No filme, é possível ver uma conversa curta de Francisco com um cardeal brasileiro, provavelmente inspirado em d. Cláudio Hummes. Mas, pela ótica brasileira, é lamentável que Meirelles tenha perdido a oportunidade de mostrar o papel do cardeal Joseph Ratzinger, tornado Bento 16 no pontifcado 2005-2013, na imposição do "silêncio obsequioso" aos dois teólogos brasileiros mais influentes no mundo.

Como responsável pela Congregação para a Doutrina da Fé, titular da cadeira responsável pelo tribunal do Santo Ofício, famoso pela perseguição religiosa representada pela Inquisição na Idade Média, Ratzinger sufocou no mundo todo a pregação da teologia da Libertação, acusando-a de ser mais fiel a Marx do que a Cristo. Além dos irmãos Boff, puniu o teólogo que os inspirou, o peruano Gustavo Gutiérrez.

Leonardo Boff conta que foi próximo e colega de estudos de Ratzinger.
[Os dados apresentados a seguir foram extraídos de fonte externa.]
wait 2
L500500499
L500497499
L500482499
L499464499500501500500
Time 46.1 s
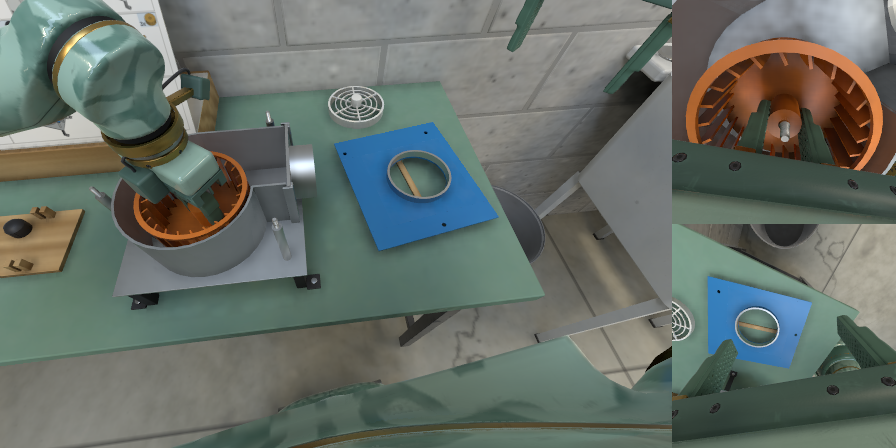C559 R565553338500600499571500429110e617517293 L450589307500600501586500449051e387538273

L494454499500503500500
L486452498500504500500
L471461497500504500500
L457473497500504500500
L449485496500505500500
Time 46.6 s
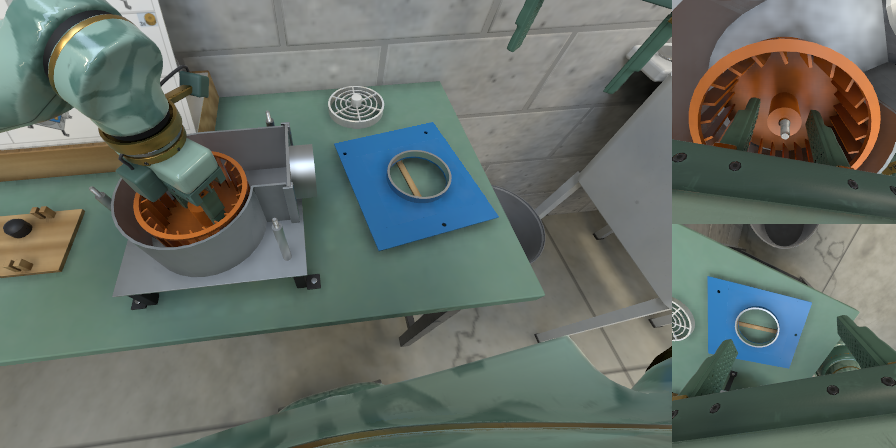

Certa feita, o cardeal alemão apresentou o frade brasileiro ao papa João Paulo II: "Este é um jovem teólogo latino-americano, um pouco selvagem". Boff emendou: "Venho da Floresta Amazônica, sou um selvagem por causa disso".

Em setembro de 1984, Ratzinger convocou Boff ao Vaticano para questioná-lo sobre o livro "Igreja, Carisma e Poder", obra que na visão do cardeal confrontava a cúpula da Igreja e pregava a revolução marxista. Colocou Boff, então, sentado no assento que foi ocupado pelo astrônomo Galileo Galilei, quando questionado pelo Vaticano sobre seu apoio à tese de Copérnico de que a Terra girava em torno do Sol.

Como narram os livros de Carl Bernstein e John Allen Jr., o monsenhor que levou Boff ao Vaticano fez tantas restrições e dirigiu tão perigosamente que o brasileiro gracejou: "Pretende também usar algemas?"

Ao sentar-se frente a frente com Boff, Ratzinger disse em tom irônico: "O senhor fica muito bem de batina. Deveria usá-la mais vezes", disse ao frade, que preferia roupas informais.

A principal reclamação do cardeal alemão foi de que Boff interpretara os termos redenção e salvação, na Bíblia vinculados à vida eterna, como libertação econômica e política _ numa década em que quase a totalidade da América Latina sofria com ditaduras. Boff respondeu que o marxismo era apenas uma ferramenta intelectual que colocava o sofrimento do pobre em evidência. Defendeu que a pobreza não era apenas uma situação econômica, mas também uma vivência ética, mística e teológica.

Ratzinger venceu o embate com os teólogos da Libertação, fazendo valer a supremacia dos conservadores no controle da Igreja por quase quatro décadas, só ameaçada com a ascensão de Francisco em 2013. Essa história ainda está para ser filmada.